Remarks of Mariska Hargitay on Manhattan DA's New Initiative to Help End the Rape Kit Backlog

The Joyful Heart Foundation is proud and excited to announce a new partnership with Manhattan District Attorney Cyrus Vance’s Office. The District Attorney’s Office has committed up to $35 million in funding for jurisdictions to audit the scope of their backlogs, test previously unanalyzed kits and adapt and share best practices for rape kit reform. We are tremendously grateful for District Attorney Vance and his staff for their leadership—their commitment to ending the rape kit backlog sends a powerful message to survivors that they and their cases matter. We are honored to serve as a partner and technical advisor to the District Attorney’s Office on this first-of-its-kind grant program that will assist jurisdictions nationwide with the funding they so desperately need to analyze the untested rape kits in their police storage facilities. 

Mariska Hargitay, star of Law & Order: Special Victims Unit and Founder & President of the Joyful Heart Foundation, spoke at today's press conference to announce the grant program. You can watch the full press conference here (livestream begins at 12:00pm ET) and read the Joyful Heart Foundation's full statement here.

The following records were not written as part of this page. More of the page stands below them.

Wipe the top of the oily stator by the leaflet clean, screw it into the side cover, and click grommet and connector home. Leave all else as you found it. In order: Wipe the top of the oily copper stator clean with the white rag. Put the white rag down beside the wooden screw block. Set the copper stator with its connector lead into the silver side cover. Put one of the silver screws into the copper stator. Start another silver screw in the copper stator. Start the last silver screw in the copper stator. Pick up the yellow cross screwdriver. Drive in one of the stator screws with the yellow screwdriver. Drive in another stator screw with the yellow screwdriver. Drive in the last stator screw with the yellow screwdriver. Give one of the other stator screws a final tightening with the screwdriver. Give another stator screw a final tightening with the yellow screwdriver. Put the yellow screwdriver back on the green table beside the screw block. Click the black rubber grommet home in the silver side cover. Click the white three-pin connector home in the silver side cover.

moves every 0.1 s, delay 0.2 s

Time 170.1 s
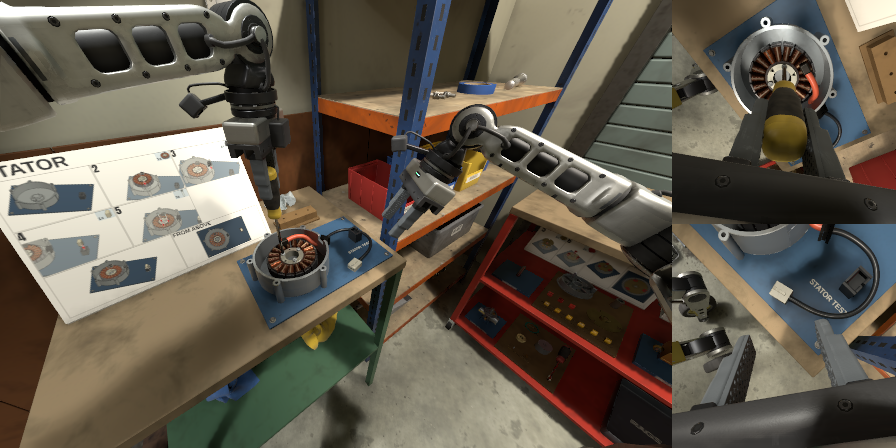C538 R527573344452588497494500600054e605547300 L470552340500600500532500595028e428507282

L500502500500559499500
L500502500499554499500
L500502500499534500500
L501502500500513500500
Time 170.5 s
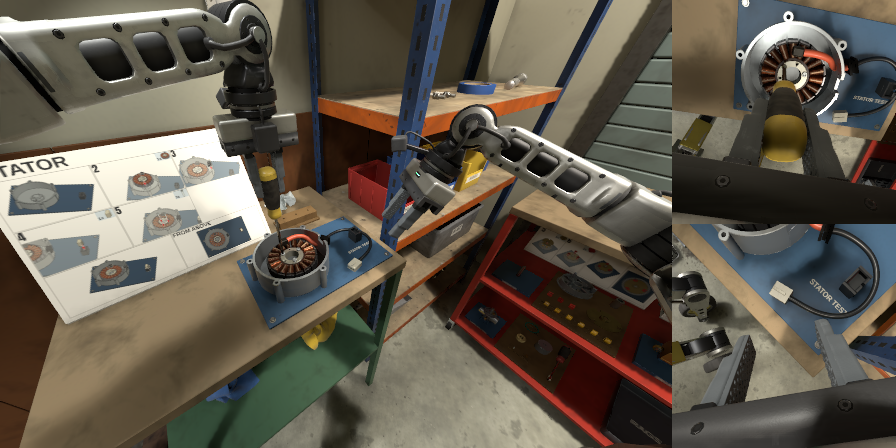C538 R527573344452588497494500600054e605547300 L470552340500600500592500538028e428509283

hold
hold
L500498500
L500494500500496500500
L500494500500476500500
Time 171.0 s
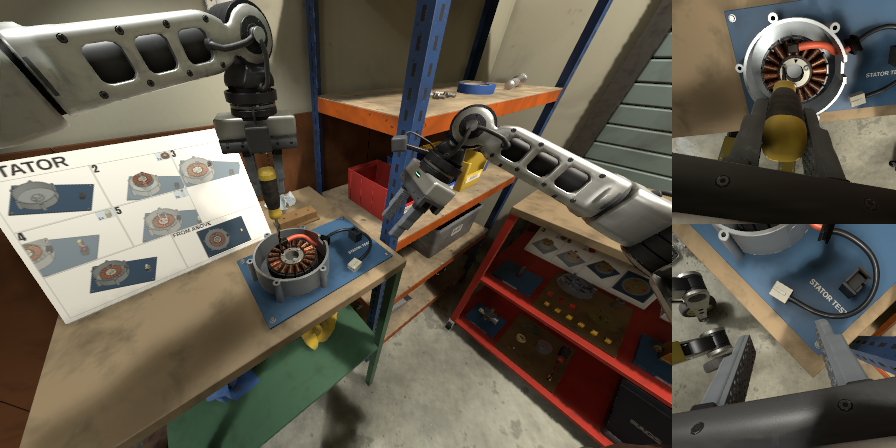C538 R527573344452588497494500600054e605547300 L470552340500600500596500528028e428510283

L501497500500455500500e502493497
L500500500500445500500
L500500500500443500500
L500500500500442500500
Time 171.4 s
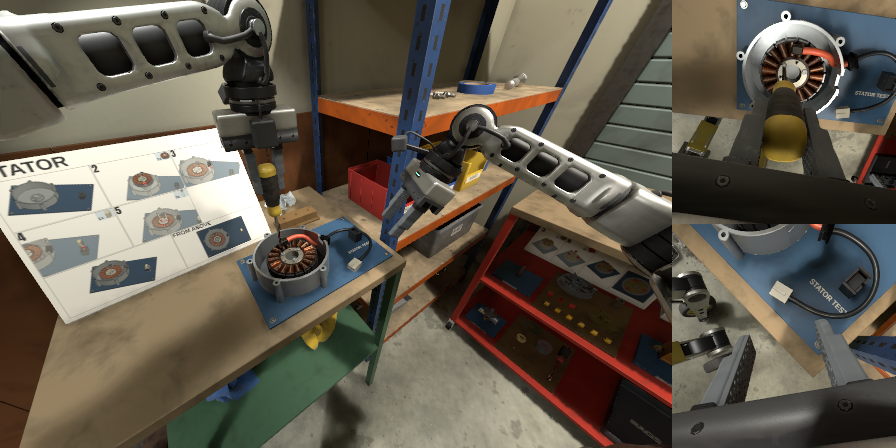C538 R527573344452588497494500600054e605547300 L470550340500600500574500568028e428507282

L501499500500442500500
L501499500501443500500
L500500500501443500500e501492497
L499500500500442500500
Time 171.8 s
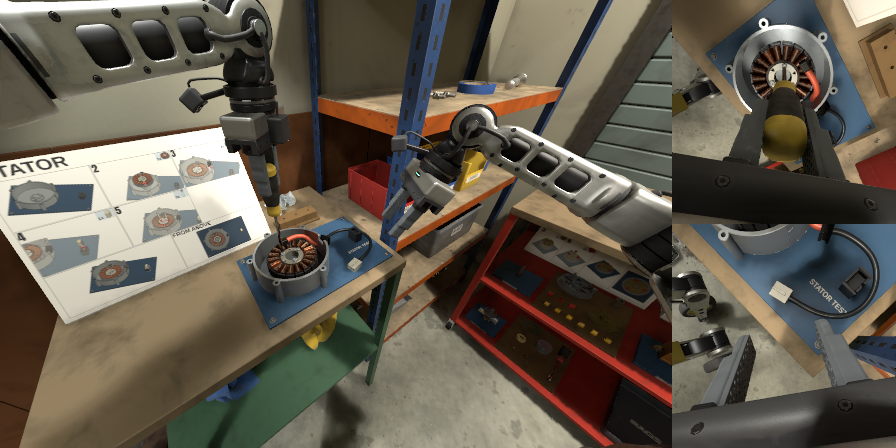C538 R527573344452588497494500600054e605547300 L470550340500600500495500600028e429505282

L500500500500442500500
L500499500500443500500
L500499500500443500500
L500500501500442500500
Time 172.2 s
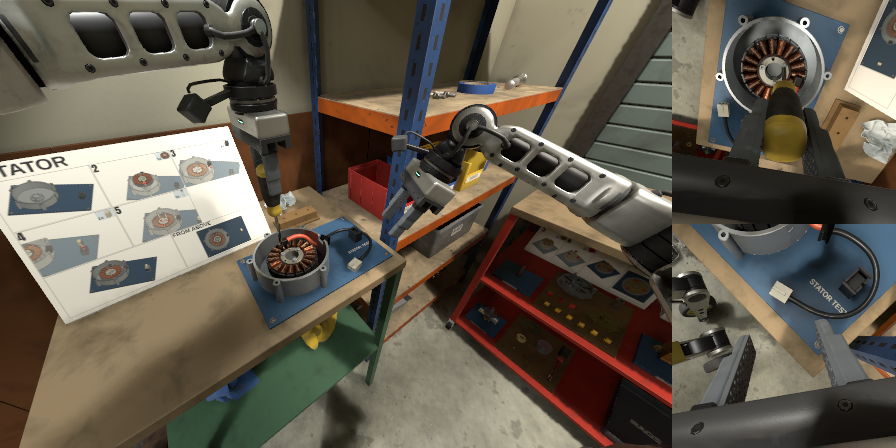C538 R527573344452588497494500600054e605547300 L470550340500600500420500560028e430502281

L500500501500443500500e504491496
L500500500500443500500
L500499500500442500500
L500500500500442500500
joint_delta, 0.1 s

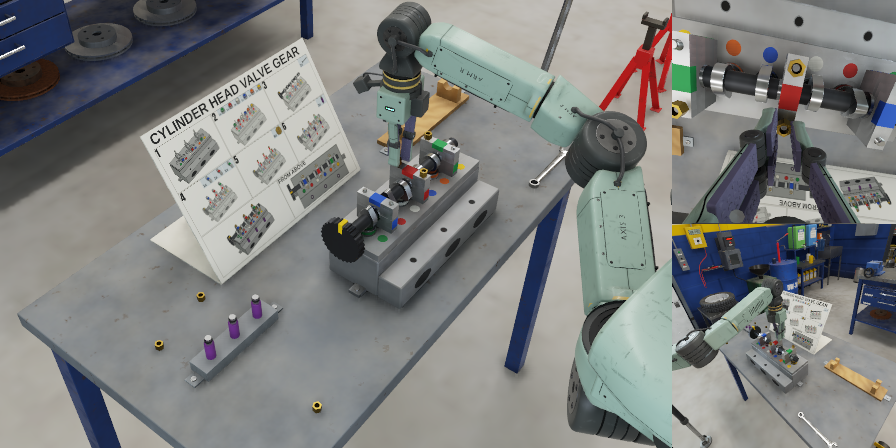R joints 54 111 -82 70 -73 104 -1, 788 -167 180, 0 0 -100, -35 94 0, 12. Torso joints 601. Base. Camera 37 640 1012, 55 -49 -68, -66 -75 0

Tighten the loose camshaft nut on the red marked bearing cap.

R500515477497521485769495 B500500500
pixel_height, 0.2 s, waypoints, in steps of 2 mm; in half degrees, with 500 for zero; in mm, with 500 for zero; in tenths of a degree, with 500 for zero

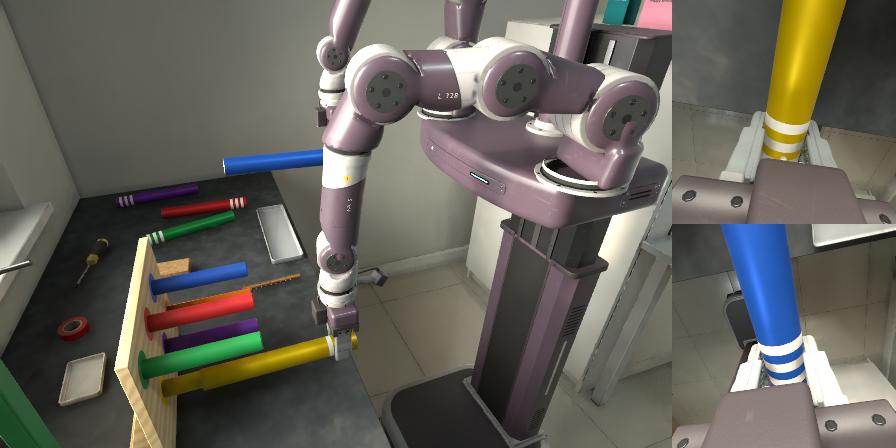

Thank you District Attorney Vance for that kind introduction. I think if the roles were reversed, and I were introducing you, I'd introduce you with one word: hero. The commitment that you have made today is nothing short of heroic. This is the biggest investment anyone has ever been made to reduce the backlog of untested rape kits in the United States.

 I remember when I heard about the backlog for the first time. I was so deeply shocked. And offended. And outraged. And dismayed. In repsonse, we made ending the rape kit backlog our #1 advocacy priority at the Joyful Heart Foundation.

And as we wrapped our heads around this issue, as we learned more—the scope of the backlog, how it came to be—we began to see it for what it was: a brutal and clear demonstration of how crimes of sexual violence are regarded in our society. And, along with that, how the victims of those crimes are regarded.

The rape kit backlog sends two terrible messages: to victims, it says: you don't matter. What happened to you doesn't matter. And to criminals, it says: what you did doesn't matter. Testing the kits reverses those messages.

At long last—yes, after too much time, but at long last—survivors hear the message: You do matter. What happened to you matters. Your cases matter. And testing communicates to criminals that they are no longer able to offend with impunity.

 I firmly believe that we will be safer once the backlog is gone, simply because more people who are a threat to our safety will be behind bars. But it is the new, reversed message to survivors that I celebrate most of all. I also celebrate a reversal of power.

That is what sexual violence is about: power. An egregious, base, heinous exercise of power by one individual—or, sometimes, more than one—over another. But the law also has power. And today's announcement declares that the power of the law is on the victim's side. It's the reason a victim reaches out to law enforcement in the first place: in the hopes—and under the assumption—that the force of the law will come down on the perpetrator. So that justice would be served.

District Attorney Vance, what you have done serves justice. And to my eyes, that's what progress looks like. But progress, by definition, means there is work left to be done. And in this case, it's a lot of work. Testing is only the first step. Based on test results, there is a staggering number of witnesses to track down, case files to analyze,suspects to pursue. And survivors to re-engage—with care, expertise and compassion. Jurisdictions who want to do the right thing, who apply and receive funding through the DA’s program, still need to fund those critical next steps.

The funding to take those next steps is being considered by Congress right now. The investment announced today is a powerful complement to a $41 million proposed federal budget measure to fund the work cities and states need to do once they have their rape kit testing results back.

We are so grateful to the President and Vice President for their leadership on this issue, and to leaders in the U.S House of Representatives and Senate for recognizing that survivors deserve to experience the power of the law, that they deserve justice, that they deserve everything we can give them to help them heal. 

Mr. District Attorney, the word "advocate" means, literally: one who calls out on behalf of another. So on behalf of all those working so hard on this issue, and most of all, on behalf of the survivors we are so honored to serve, I call out to you and say: Thank you for your heroism.